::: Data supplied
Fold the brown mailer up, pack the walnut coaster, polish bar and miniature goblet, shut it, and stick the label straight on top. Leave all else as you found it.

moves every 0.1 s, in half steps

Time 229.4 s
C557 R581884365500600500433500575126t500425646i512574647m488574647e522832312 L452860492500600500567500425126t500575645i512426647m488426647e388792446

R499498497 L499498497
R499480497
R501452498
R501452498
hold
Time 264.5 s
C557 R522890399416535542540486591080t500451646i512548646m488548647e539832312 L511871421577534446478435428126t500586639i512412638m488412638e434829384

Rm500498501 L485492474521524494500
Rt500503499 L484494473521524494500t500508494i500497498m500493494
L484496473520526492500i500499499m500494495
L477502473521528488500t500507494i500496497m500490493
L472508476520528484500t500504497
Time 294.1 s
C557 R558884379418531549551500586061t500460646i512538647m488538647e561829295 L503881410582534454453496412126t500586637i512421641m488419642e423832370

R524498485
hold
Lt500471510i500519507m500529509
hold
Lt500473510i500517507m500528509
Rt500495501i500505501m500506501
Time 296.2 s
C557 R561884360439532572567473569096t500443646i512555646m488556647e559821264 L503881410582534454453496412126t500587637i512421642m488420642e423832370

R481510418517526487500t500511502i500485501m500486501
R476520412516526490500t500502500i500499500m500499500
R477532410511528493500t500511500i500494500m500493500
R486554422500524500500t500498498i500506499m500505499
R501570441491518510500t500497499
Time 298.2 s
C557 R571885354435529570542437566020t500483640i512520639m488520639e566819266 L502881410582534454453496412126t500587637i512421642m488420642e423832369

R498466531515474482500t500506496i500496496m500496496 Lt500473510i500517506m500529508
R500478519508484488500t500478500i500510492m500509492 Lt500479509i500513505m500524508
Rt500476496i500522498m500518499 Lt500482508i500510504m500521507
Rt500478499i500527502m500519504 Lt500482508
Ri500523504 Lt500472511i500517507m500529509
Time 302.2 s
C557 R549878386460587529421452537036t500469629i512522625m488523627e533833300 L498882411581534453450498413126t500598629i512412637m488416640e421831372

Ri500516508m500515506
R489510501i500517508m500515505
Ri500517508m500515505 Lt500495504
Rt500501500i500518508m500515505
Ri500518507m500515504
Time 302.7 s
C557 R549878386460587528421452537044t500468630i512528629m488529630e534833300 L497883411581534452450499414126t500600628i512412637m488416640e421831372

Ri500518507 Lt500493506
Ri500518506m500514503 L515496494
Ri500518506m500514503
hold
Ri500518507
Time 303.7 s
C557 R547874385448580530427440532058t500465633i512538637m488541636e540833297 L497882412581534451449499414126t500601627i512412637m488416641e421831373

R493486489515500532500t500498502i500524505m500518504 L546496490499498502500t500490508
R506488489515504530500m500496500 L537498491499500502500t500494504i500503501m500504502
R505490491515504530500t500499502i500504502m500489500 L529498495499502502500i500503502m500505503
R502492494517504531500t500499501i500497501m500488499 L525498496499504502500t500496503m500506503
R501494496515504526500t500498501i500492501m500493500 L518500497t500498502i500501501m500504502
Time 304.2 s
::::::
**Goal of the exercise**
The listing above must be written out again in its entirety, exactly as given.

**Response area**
Fold the brown mailer up, pack the walnut coaster, polish bar and miniature goblet, shut it, and stick the label straight on top. Leave all else as you found it.

moves every 0.1 s, in half steps

Time 229.4 s
C557 R581884365500600500433500575126t500425646i512574647m488574647e522832312 L452860492500600500567500425126t500575645i512426647m488426647e388792446

R499498497 L499498497
R499480497
R501452498
R501452498
hold
Time 264.5 s
C557 R522890399416535542540486591080t500451646i512548646m488548647e539832312 L511871421577534446478435428126t500586639i512412638m488412638e434829384

Rm500498501 L485492474521524494500
Rt500503499 L484494473521524494500t500508494i500497498m500493494
L484496473520526492500i500499499m500494495
L477502473521528488500t500507494i500496497m500490493
L472508476520528484500t500504497
Time 294.1 s
C557 R558884379418531549551500586061t500460646i512538647m488538647e561829295 L503881410582534454453496412126t500586637i512421641m488419642e423832370

R524498485
hold
Lt500471510i500519507m500529509
hold
Lt500473510i500517507m500528509
Rt500495501i500505501m500506501
Time 296.2 s
C557 R561884360439532572567473569096t500443646i512555646m488556647e559821264 L503881410582534454453496412126t500587637i512421642m488420642e423832370

R481510418517526487500t500511502i500485501m500486501
R476520412516526490500t500502500i500499500m500499500
R477532410511528493500t500511500i500494500m500493500
R486554422500524500500t500498498i500506499m500505499
R501570441491518510500t500497499
Time 298.2 s
C557 R571885354435529570542437566020t500483640i512520639m488520639e566819266 L502881410582534454453496412126t500587637i512421642m488420642e423832369

R498466531515474482500t500506496i500496496m500496496 Lt500473510i500517506m500529508
R500478519508484488500t500478500i500510492m500509492 Lt500479509i500513505m500524508
Rt500476496i500522498m500518499 Lt500482508i500510504m500521507
Rt500478499i500527502m500519504 Lt500482508
Ri500523504 Lt500472511i500517507m500529509
Time 302.2 s
C557 R549878386460587529421452537036t500469629i512522625m488523627e533833300 L498882411581534453450498413126t500598629i512412637m488416640e421831372

Ri500516508m500515506
R489510501i500517508m500515505
Ri500517508m500515505 Lt500495504
Rt500501500i500518508m500515505
Ri500518507m500515504
Time 302.7 s
C557 R549878386460587528421452537044t500468630i512528629m488529630e534833300 L497883411581534452450499414126t500600628i512412637m488416640e421831372

Ri500518507 Lt500493506
Ri500518506m500514503 L515496494
Ri500518506m500514503
hold
Ri500518507
Time 303.7 s
C557 R547874385448580530427440532058t500465633i512538637m488541636e540833297 L497882412581534451449499414126t500601627i512412637m488416641e421831373

R493486489515500532500t500498502i500524505m500518504 L546496490499498502500t500490508
R506488489515504530500m500496500 L537498491499500502500t500494504i500503501m500504502
R505490491515504530500t500499502i500504502m500489500 L529498495499502502500i500503502m500505503
R502492494517504531500t500499501i500497501m500488499 L525498496499504502500t500496503m500506503
R501494496515504526500t500498501i500492501m500493500 L518500497t500498502i500501501m500504502
Time 304.2 s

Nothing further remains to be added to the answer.